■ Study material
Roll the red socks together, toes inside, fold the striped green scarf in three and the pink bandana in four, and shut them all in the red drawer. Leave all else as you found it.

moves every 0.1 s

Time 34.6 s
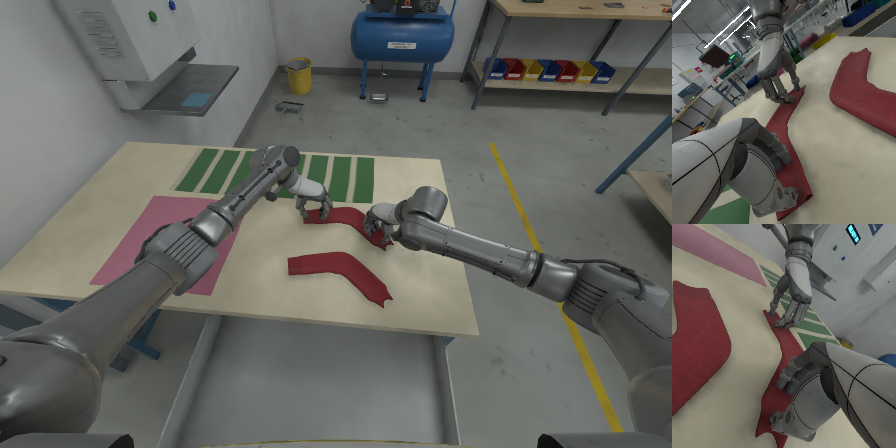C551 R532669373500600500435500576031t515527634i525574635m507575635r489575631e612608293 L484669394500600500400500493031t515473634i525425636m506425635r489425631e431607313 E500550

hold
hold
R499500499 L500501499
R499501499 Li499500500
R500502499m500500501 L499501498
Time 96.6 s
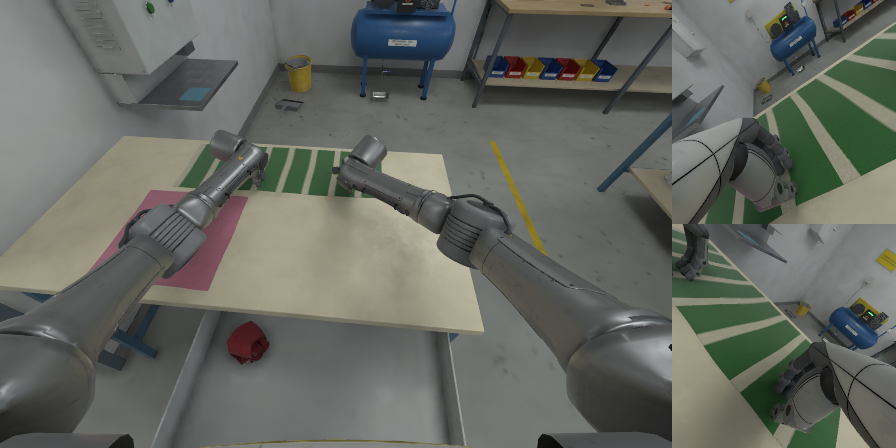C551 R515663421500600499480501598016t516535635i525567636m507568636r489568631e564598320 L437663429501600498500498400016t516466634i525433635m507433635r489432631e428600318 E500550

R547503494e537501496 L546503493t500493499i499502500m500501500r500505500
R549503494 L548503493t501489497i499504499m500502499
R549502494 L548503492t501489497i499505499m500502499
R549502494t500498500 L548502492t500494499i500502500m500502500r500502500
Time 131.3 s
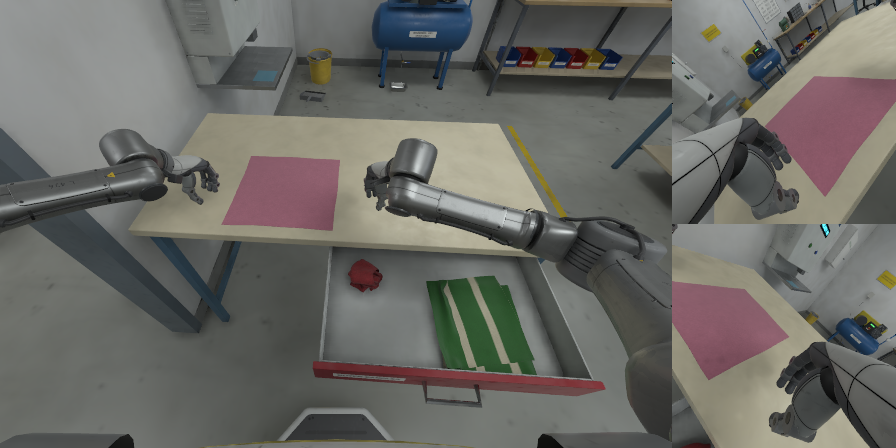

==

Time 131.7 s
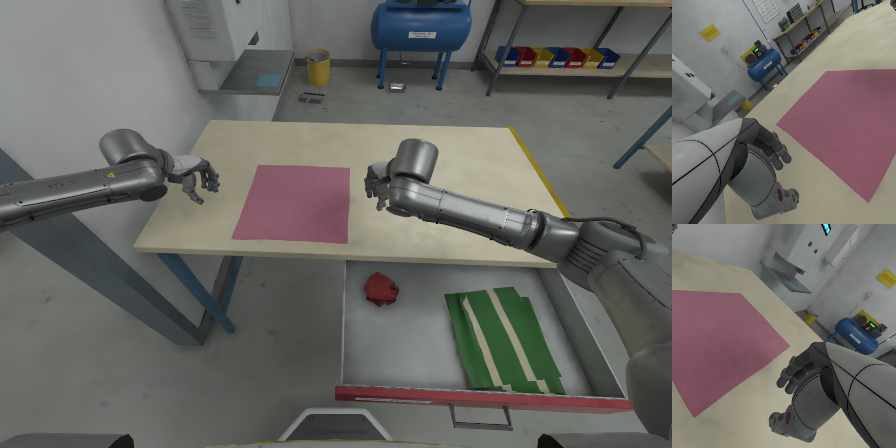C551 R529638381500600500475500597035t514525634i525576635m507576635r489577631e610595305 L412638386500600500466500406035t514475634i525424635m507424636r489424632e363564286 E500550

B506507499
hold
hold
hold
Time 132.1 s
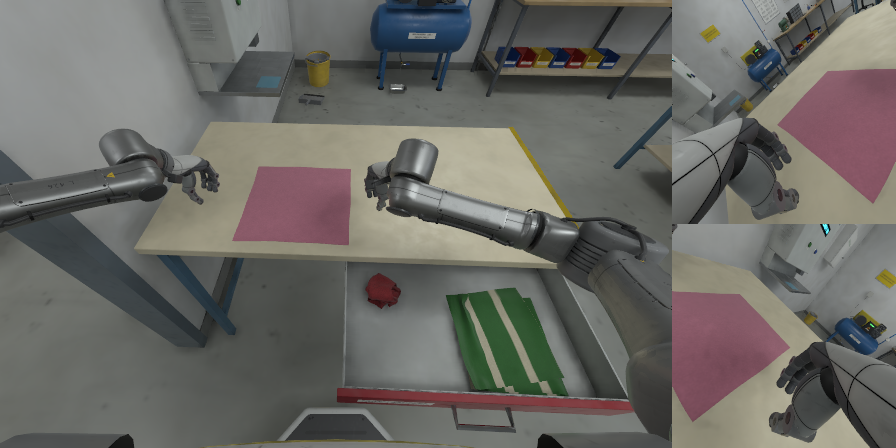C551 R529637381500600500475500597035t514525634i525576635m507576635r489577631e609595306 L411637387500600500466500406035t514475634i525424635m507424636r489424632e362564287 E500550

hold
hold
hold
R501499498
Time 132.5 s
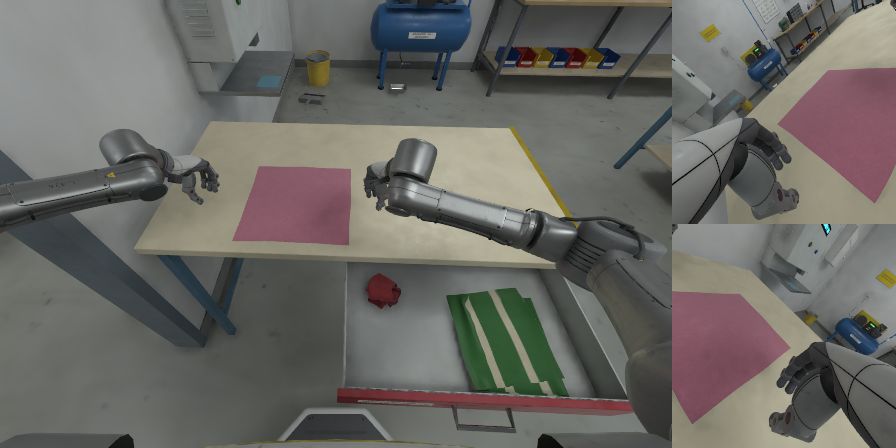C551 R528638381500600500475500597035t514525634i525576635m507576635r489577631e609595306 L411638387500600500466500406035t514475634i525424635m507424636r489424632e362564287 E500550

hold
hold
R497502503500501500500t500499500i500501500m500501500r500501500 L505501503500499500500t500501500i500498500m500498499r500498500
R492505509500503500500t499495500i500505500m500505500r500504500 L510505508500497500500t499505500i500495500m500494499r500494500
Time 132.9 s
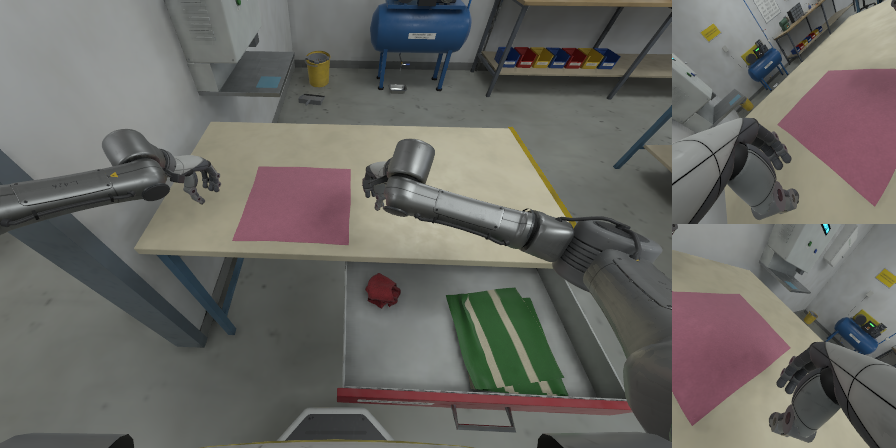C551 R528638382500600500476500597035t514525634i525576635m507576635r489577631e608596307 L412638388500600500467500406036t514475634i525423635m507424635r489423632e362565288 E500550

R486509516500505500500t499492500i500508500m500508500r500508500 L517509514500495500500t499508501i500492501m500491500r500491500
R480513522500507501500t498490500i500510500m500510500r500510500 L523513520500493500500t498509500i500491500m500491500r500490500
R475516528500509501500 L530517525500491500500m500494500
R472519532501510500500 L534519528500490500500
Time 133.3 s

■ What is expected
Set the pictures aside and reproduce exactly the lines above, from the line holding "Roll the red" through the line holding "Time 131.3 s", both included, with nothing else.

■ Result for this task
Roll the red socks together, toes inside, fold the striped green scarf in three and the pink bandana in four, and shut them all in the red drawer. Leave all else as you found it.

moves every 0.1 s

Time 34.6 s
C551 R532669373500600500435500576031t515527634i525574635m507575635r489575631e612608293 L484669394500600500400500493031t515473634i525425636m506425635r489425631e431607313 E500550

hold
hold
R499500499 L500501499
R499501499 Li499500500
R500502499m500500501 L499501498
Time 96.6 s
C551 R515663421500600499480501598016t516535635i525567636m507568636r489568631e564598320 L437663429501600498500498400016t516466634i525433635m507433635r489432631e428600318 E500550

R547503494e537501496 L546503493t500493499i499502500m500501500r500505500
R549503494 L548503493t501489497i499504499m500502499
R549502494 L548503492t501489497i499505499m500502499
R549502494t500498500 L548502492t500494499i500502500m500502500r500502500
Time 131.3 s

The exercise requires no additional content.